6. Detect changes to important system files

You want to know every change that is made to your system files, at least to the critical ones. AIDE is your friend here. It works by making cryptographic hashes for the files to be checked. Those hashes should be stored in a safe device: a read-only one, for example.

7. Check against rootkits

You don’t want rootkits in your computer. So, you should be doing continuous checkings against this. I recommend to run both Rootkit Hunter and chkrootkit every day.

8. Scan all your logs to detect suspicious activity

You should watch all your logs everyday. Doing this automatically is prone to errors, so you should have a daemon doing this for your and emailing you when it finds something suspicious. Logwatch is an useful tool for this. It will send you emails every day with automatically generated reports.

9. Continuously monitor your system

It is vitally important that you continuously monitor the health of your system to detect anomalies: cpu usage, network traffic, memory usage, system temperature, hdd status, etc. Cacti (a back-end for RRDtool) is ideal for this.

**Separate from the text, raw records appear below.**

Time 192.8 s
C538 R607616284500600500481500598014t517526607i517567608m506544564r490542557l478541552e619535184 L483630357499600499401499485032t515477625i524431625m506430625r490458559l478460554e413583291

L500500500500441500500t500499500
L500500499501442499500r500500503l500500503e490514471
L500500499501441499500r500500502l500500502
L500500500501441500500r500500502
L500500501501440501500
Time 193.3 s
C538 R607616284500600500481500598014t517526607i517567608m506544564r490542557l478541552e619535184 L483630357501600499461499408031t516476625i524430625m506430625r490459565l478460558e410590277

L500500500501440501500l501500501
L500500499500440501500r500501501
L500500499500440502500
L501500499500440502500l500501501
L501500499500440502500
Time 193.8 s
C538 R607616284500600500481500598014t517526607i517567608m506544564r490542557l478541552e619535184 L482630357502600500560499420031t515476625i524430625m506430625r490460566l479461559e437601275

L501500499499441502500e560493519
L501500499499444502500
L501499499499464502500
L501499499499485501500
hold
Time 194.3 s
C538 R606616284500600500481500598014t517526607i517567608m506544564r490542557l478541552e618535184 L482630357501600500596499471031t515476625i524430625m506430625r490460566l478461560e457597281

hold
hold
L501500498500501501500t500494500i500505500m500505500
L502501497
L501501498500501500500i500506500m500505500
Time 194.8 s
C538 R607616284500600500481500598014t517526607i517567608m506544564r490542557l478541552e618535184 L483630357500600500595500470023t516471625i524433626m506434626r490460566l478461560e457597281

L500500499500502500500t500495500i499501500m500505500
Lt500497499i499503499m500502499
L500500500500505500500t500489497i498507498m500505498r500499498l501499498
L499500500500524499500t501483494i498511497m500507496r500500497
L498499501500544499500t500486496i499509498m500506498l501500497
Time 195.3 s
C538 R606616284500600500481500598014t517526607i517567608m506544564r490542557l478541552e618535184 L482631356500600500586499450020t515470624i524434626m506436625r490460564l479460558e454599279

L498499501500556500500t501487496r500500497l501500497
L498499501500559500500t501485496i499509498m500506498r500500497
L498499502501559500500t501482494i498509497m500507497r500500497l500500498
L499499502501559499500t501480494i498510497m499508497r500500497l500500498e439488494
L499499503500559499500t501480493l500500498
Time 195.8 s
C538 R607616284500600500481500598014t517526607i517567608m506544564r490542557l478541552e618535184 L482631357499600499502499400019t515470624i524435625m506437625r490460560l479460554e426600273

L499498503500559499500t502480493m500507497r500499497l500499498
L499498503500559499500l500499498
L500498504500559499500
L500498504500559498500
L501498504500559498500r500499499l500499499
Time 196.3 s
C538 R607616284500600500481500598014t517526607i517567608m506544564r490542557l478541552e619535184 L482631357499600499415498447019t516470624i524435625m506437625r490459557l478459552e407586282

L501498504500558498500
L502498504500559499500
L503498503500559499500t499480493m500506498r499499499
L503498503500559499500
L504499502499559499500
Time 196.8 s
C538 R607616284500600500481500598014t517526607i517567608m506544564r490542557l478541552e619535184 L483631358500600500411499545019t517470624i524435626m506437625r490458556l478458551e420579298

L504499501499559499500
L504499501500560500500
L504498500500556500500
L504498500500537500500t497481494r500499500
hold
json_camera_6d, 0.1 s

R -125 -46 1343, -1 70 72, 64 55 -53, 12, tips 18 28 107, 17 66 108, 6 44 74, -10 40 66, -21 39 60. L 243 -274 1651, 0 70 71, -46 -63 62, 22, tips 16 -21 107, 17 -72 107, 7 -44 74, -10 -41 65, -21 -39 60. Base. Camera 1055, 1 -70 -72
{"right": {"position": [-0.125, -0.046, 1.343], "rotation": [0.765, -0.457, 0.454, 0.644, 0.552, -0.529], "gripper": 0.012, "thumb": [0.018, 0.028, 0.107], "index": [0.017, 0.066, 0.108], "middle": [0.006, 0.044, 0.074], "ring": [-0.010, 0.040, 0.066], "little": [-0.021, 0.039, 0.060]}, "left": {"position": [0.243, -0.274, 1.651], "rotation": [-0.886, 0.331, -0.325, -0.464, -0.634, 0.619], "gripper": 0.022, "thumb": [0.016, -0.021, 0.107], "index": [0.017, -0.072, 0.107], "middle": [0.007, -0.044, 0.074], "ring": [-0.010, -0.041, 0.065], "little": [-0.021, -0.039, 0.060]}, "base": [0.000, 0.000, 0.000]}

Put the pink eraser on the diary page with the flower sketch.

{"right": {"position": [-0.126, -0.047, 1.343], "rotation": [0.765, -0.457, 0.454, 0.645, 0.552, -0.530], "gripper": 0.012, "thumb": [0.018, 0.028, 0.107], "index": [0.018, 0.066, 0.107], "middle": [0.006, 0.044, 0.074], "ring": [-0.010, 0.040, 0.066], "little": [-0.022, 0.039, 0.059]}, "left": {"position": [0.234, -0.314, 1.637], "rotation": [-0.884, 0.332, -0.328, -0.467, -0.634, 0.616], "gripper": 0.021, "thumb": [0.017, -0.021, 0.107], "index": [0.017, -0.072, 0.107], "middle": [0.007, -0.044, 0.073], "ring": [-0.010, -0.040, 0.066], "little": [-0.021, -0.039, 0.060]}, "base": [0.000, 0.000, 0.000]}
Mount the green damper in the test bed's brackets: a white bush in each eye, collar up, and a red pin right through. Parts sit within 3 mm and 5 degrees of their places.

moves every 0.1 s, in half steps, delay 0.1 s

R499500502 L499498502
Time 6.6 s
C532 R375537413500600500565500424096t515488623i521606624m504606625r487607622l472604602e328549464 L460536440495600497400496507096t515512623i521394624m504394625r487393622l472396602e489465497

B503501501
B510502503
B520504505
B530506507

10. Automatize as much as possible

Minimize the things you manually do. You have Task Scheduler in Windows and Cron Jobs in Linux. For example, these are the some tasks I have automatized in my server:

Synchronize to the latest stable packages.

#!/bin/sh

emerge −−sync &> /dev/null
emerge −−update −−newuse −−deep −−nocolor world −−pretend

Check for known vulnerabilities in the system.

#!/bin/sh

/usr/bin/glsa-check -l -n 2> /dev/null | grep ‘[[:digit:]]\{6\}.*\[N\]‘

Run AIDE to detect changes in system files.

#!/bin/sh

/usr/bin/aide -u -V1 > /root/safestatus/aide.last && diff /root/safestatus/aide{,.last}

Look for rootkits with chkrootkit.

#!/bin/sh

/usr/sbin/chkrootkit -q > /root/safestatus/chkrootkit.last && diff /root/safestatus/chkrootkit{,.last}

Look for rootkits with rkhunter.

#!/bin/sh

/usr/bin/rkhunter −−update &> /dev/null && /usr/bin/rkhunter -c −−cronjob −−skip-keypress −−report-mode | grep -v “Scanning took” > /root/safestatus/rkhunter.last && diff /root/safestatus/rkhunter{,.last}

Generate reports from system logs.

#!/bin/sh

if [ -x /usr/sbin/logwatch.pl ] ; then
exec /usr/sbin/logwatch.pl 2>&1 > /dev/null
fi

Check for new network ports opened.

#!/bin/sh

/bin/netstat -tlpn > /root/safestatus/netstat.last && diff /root/safestatus/netstat{,.last}

And that makes ten guidelines. I know I leave lot of topics (nessus, snort, etc) but they will have to wait for other posts. I hope you have enjoyed this recommendations. Do not hesitate to give comments here.